Input: num = "10", k = 2
Output: "0"
Explanation: Remove all the digits from the number and it is left with nothing which is 0.

Constraints:

• 1 <= k <= num.length <= 10^5
• num consists of only digits.
• num does not have any leading zeros except for the zero itself.

## Problem Description

Given a string `num` representing a non-negative integer, and an integer `k`, the task is to return the smallest possible integer after removing `k` digits from `num`. 

For example:

*   If `num = "1432219"` and `k = 3`, the output should be `"1219"`. Removing `4`, `3`, and `2` yields the smallest result.
*   If `num = "10200"` and `k = 1`, the output should be `"200"`. Removing the leading `1` is optimal.
*   If `num = "10"` and `k = 2`, the output should be `"0"`. Removing both digits leaves nothing, which is represented as `0`.

## Naive Solution

A naive solution would be to generate all possible subsequences of length `n - k` (where `n` is the length of the original number) and then find the smallest one among them. This approach involves generating combinations, which can be computationally expensive.

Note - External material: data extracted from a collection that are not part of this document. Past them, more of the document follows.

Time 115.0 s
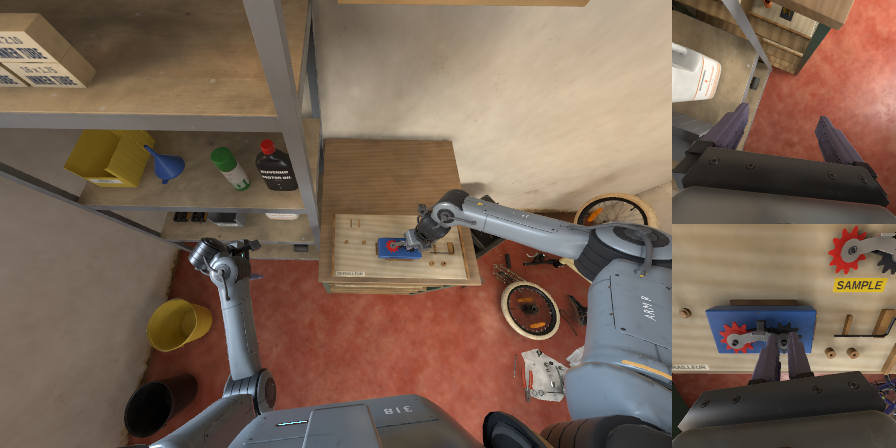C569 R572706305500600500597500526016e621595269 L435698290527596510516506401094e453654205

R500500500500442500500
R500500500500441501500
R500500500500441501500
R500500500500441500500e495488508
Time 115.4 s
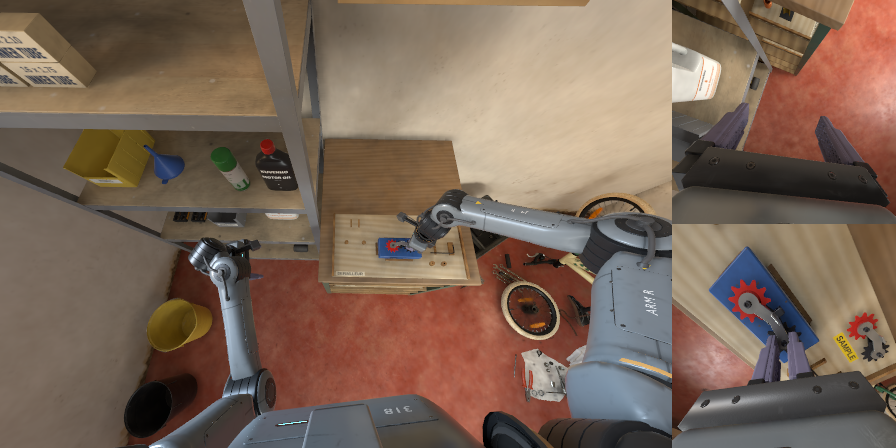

For example, with "1231234" and k = 3, you could remove (1,2,3), (1,2,1), (1,2,2) and etc.  This is very slow!

## Optimal Solution: Greedy with Stack

The optimal solution uses a greedy approach with a stack (or a similar data structure) to maintain a monotonically increasing sequence. The basic idea is to iterate through the digits of the number and maintain a stack where digits are added such that the digits at the bottom are smaller than digits on top, thus forming a monotonically increasing stack. If we encounter a digit that's smaller than the top of the stack, it means we can potentially remove the top of the stack (i.e., a larger digit) to obtain a smaller number.

Here's the algorithm:

1.  Initialize an empty stack.
2.  Iterate through the digits of the input number:
    *   While the stack is not empty, `k > 0`, and the current digit is smaller than the top of the stack, pop the top element from the stack and decrement `k`.
    *   Push the current digit onto the stack.
3.  If `k` is still greater than 0, remove the remaining `k` digits from the end of the stack (the largest elements).
4.  Construct the result string from the stack.
5.  Remove any leading zeros from the result.
6.  If the resulting string is empty, return "0".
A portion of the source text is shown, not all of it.